第888章 種桑得桑
作者:甲青      更新:2020-10-04 01:21      字數:5428
  “遭忌?”

  年輕郎君聞言,神情古怪地看了一眼中年漢子,像是聽到了什麽笑話一般,突然失禮大笑起來。

  笑了好一會,這才指了指南邊,說道,“夏侯將軍,南有七郡,六郡夷人皆呼丞相為諸葛阿公,而喚兄長為鬼王。”

  然後他又指了指東北方,“自先帝駕崩後,丞相輔佐天子已近十年,世人皆曰丞相治國有方,就連天子亦稱丞相為相父。”

  “丞相所受殊榮,在兄長之上不知幾何?然丞相猶得天子敬重,兄長如何會遭忌耶?”

  說到這裏,他似是想起了什麽,又是麵露微笑道“丞相當年上《出師表》,其表首句,便是兄長之名。”

  “《出師表》中,所提侍衛之臣,皆是留守錦城輔佐天子之人。表中所提的在外忠誌之誌者,唯有兄長一人有名耳。”

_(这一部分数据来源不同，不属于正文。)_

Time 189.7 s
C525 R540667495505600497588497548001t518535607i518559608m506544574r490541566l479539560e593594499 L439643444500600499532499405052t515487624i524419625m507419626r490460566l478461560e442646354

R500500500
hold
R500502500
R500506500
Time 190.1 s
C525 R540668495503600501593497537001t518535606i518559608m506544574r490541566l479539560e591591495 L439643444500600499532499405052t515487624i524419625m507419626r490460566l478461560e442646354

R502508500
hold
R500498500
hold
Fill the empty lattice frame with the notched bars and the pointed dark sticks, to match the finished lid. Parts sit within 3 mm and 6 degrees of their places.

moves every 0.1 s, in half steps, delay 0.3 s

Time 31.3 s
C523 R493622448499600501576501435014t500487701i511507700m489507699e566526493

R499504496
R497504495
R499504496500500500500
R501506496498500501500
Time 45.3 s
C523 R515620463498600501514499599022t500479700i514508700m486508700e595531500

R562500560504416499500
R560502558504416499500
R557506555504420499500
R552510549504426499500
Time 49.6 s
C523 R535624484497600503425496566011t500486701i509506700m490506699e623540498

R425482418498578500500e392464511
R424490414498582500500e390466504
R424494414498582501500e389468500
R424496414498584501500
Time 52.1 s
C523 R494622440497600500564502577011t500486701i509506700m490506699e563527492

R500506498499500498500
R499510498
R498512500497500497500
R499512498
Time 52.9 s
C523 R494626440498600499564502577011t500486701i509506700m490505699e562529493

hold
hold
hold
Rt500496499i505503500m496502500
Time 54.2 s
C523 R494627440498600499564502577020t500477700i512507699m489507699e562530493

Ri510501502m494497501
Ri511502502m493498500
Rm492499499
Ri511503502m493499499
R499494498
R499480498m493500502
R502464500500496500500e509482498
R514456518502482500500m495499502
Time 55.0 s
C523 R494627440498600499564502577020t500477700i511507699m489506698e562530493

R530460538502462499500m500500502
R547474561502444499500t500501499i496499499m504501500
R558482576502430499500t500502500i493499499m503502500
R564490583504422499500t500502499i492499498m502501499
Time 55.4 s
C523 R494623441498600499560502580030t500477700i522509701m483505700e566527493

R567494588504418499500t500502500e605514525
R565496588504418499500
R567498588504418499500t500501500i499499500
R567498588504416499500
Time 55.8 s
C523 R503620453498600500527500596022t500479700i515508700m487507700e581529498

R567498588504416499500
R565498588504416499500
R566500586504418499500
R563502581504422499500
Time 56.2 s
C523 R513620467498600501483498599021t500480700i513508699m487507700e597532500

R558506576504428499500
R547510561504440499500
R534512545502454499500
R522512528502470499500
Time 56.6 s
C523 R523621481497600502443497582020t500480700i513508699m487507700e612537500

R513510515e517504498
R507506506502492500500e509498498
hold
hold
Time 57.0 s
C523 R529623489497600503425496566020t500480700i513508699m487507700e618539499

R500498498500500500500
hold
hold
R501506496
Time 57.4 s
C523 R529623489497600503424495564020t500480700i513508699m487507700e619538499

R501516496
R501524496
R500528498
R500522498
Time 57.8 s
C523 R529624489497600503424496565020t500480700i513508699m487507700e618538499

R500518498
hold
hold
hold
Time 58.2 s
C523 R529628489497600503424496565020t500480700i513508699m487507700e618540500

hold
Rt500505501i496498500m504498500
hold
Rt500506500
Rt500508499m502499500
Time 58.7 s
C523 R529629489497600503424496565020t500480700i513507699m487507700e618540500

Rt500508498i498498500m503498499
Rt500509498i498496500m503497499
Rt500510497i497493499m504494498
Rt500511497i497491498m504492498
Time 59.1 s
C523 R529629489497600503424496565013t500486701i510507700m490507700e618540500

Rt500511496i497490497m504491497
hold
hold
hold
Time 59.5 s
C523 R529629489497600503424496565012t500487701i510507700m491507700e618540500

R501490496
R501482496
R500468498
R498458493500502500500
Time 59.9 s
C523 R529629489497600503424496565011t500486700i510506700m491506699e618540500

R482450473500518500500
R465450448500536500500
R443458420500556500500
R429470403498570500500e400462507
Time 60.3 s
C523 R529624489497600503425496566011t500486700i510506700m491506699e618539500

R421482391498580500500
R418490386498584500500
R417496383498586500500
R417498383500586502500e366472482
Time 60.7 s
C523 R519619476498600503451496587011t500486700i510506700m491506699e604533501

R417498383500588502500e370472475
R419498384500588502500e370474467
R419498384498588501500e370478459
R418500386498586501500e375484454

  “夏侯將軍,你覺得,天子會猜忌兄長否?”說著,他又是提高了語氣,“況自大漢開國以來,從未有君臣相忌一說。”

  “不信且看當年先帝,為關老君侯報仇,雖是怒而興師,但亦可見君臣情義之重。”

  “夷陵之戰時,黃權率軍投敵,先帝卻自認是負了黃權,待其妻兒如初。”

  年輕郎君的神色越發地意味深長起來“夏侯將軍遭忌之言,莫不是以己度人?”

  “也是,以魏賊三代人主看來,不是多疑,就是狷狹,要麽就是遷怒。猜忌臣下,本就是常事。”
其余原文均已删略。